What is the Big Idea?
Tacked on to the end of the lengthy Dodd-Frank Act, which imposed new government safeguards after the U.S. financial crisis, there is an unusual provision that requires publicly traded companies whose products might contain minerals from the conflict-ridden areas in Central Africa to report to shareholders and the S.E.C. if their mineral supply comes from the Democratic Republic of Congo.
"The measure is aimed at cutting off the brutal militia groups that have often taken over the mining and sale of so-called conflict minerals to finance their military aims," according to The New York Times.

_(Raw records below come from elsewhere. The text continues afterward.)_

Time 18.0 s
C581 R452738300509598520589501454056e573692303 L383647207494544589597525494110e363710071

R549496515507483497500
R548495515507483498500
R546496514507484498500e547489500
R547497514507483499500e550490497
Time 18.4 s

While most companies affected by the law support the measure, businesses are pushing for lengthy phase-in periods and minimal use of the minerals. Lawmakers, electronic makers and international aid groups have been grappling with this debate in recent months.
What is the Significance?
Almost all consumer electronic part uses some form of four major minerals:
- columbite-tantalite - cellphones, turbines
- cassiterite - coffee cans and circuit boards
- wolframite - light bulbs and machine tools
- gold - used as an electronic conductor, jewelry
“We don’t think you need to have people being killed in order to have these metals in our cellphones,” Corinna Gilfillan, head of the United States office of Global Witness, told The New York Times.

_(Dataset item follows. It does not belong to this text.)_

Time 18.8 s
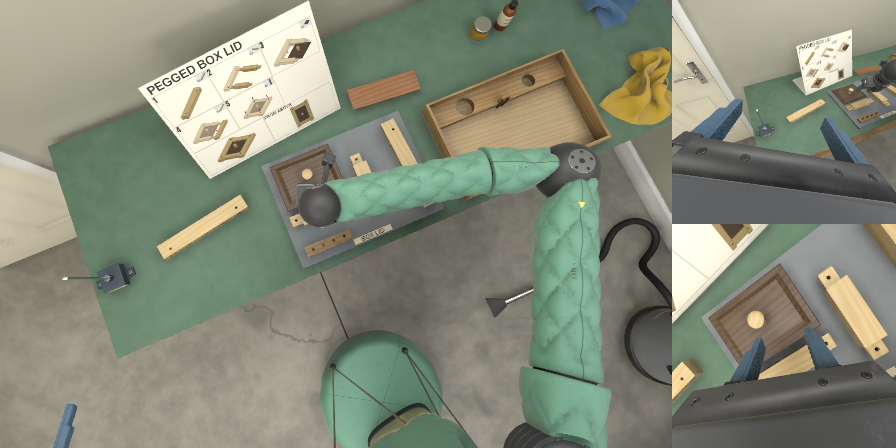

While the folks in Washington duke it out, delay implementation of the provision and entrench themselves in hundreds of meetings, the mineral embargo is having an unintended and negative effect on the traders and diggers in the Congo.
“It is causing, I would say, a sort of embargo on traders and diggers in Eastern Congo,” Serge Tshamala, an official at the Embassy of the Democratic Republic of Congo. “The longer it takes the S.E.C. to come up with guidelines, the worse it is for our people.” Mr. Tshamala and other Congo government officials met with the agency’s staff members in June, urging them to speed completion of the regulations.
This debate is adding another layer of complexity and controversy to the manufacturing of electronics, particularly Apple products. Foxconn, which makes iPhones and iPads made headlines recently for its harsh working conditions at its huge manufacturing plants in China. There was a series of suicides at Foxconn in 2010 and an explosion killed three workers at its Chengdu location.
While Mike Daisey's falsified report on This American Life has taken some of the heat off the company, their working conditions are still being called into question and labor groups, shareholders and investors say they will continue to monitor its treatment of workers.
Apple has been innovators of slick electronic products, but they have less than stellar environmental practices. They have consistently lagged behind competitors, particularly HP and Dell, in environmental programs such as recycling computers, phasing out toxic chemicals and ensuring transparency and a willingness to talk to environmental groups.